EU research commissioner Mariya Gabriel outlines principles for a single European market for innovation

EU research commissioner Mariya Gabriel has outlined her ideas for the creation of a European Innovation Area (EIA), saying it should be decentralised and empower all innovators and entrepreneurs to realise their full potential, wherever they are in Europe.

EIA must be based on the five main principles of an effective local innovation system, Gabriel said in a statement read on her behalf at the European Innovation Summit being held online this week.

  • It must form networks and facilitate communication between different stakeholders and start-ups.
  • The ecosystem must ensure transparent, equal access to funding across Europe, and be designed to increase female participation.
  • Start-ups must be able to easily submit tenders to any public authority in the EU. Regulation allowing this is already in place, but there are not see enough examples of entrepreneurs taking advantage of it.
  • EIA must enable matchmaking opportunities between start-ups and larger established companies.
  • EIA should have strong local innovator associations with connections to other stakeholders and authorities.

These measures need to be adopted on a European level to tackle the fragmentation of existing European start-up ecosystems. Though many of these are vibrant and successful, they are often disconnected from each other. Today, it is easier for an entrepreneur to contact an investor in Silicon Valley, California than another European region, Gabriel said.

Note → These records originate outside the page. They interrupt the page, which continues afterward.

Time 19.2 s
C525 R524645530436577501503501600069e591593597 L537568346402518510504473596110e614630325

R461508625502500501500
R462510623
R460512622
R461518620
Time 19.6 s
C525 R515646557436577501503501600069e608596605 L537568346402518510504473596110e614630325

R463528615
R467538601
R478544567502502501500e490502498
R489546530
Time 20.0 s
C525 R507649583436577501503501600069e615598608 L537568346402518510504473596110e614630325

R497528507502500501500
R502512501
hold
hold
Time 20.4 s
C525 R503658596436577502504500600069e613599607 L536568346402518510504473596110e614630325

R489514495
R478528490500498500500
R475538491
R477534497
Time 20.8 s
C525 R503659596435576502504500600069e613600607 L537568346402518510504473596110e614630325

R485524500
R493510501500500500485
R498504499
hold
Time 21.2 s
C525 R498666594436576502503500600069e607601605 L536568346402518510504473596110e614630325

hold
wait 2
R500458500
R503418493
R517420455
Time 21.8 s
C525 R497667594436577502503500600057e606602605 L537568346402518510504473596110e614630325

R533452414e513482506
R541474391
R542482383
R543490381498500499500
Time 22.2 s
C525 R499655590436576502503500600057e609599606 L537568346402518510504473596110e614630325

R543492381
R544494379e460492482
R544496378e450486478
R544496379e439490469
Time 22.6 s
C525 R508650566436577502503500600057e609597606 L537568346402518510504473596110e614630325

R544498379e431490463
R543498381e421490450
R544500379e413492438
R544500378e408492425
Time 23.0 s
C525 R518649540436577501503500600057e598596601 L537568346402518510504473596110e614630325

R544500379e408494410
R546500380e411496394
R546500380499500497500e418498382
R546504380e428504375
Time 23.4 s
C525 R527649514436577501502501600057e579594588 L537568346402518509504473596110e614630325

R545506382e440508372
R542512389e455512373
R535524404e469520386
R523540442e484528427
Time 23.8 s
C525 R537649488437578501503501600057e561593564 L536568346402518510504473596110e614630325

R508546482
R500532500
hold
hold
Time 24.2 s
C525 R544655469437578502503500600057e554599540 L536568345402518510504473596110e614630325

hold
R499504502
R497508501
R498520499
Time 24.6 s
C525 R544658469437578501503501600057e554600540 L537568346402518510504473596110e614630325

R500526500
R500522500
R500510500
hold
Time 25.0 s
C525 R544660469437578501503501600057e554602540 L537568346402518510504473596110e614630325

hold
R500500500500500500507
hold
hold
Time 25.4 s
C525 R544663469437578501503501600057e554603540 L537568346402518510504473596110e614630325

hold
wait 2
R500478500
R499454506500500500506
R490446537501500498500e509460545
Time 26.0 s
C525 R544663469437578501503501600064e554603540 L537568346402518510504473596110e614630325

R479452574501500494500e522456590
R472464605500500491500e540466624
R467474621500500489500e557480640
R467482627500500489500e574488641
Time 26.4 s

The EIA should help change this and would also create stronger links between education and innovation. The path from research to innovation is well-established. Now, the EU should enable students to form and scale start-ups in Europe without passing through a research lab, Gabriel said.

The EU is already laying foundations for an innovation market, with the European Innovation and Technology Institute (EIT) building ecosystems across Europe, while the European Innovation Council (EIC) is funding technology start-ups. To reinforce their efforts, the two EU agencies signed a letter of intent in September, agreeing to streamline services. “The next step is to turn the EIC into a European unicorn factory by working together with the EIT’s new innovation ecosystems,” said Gabriel.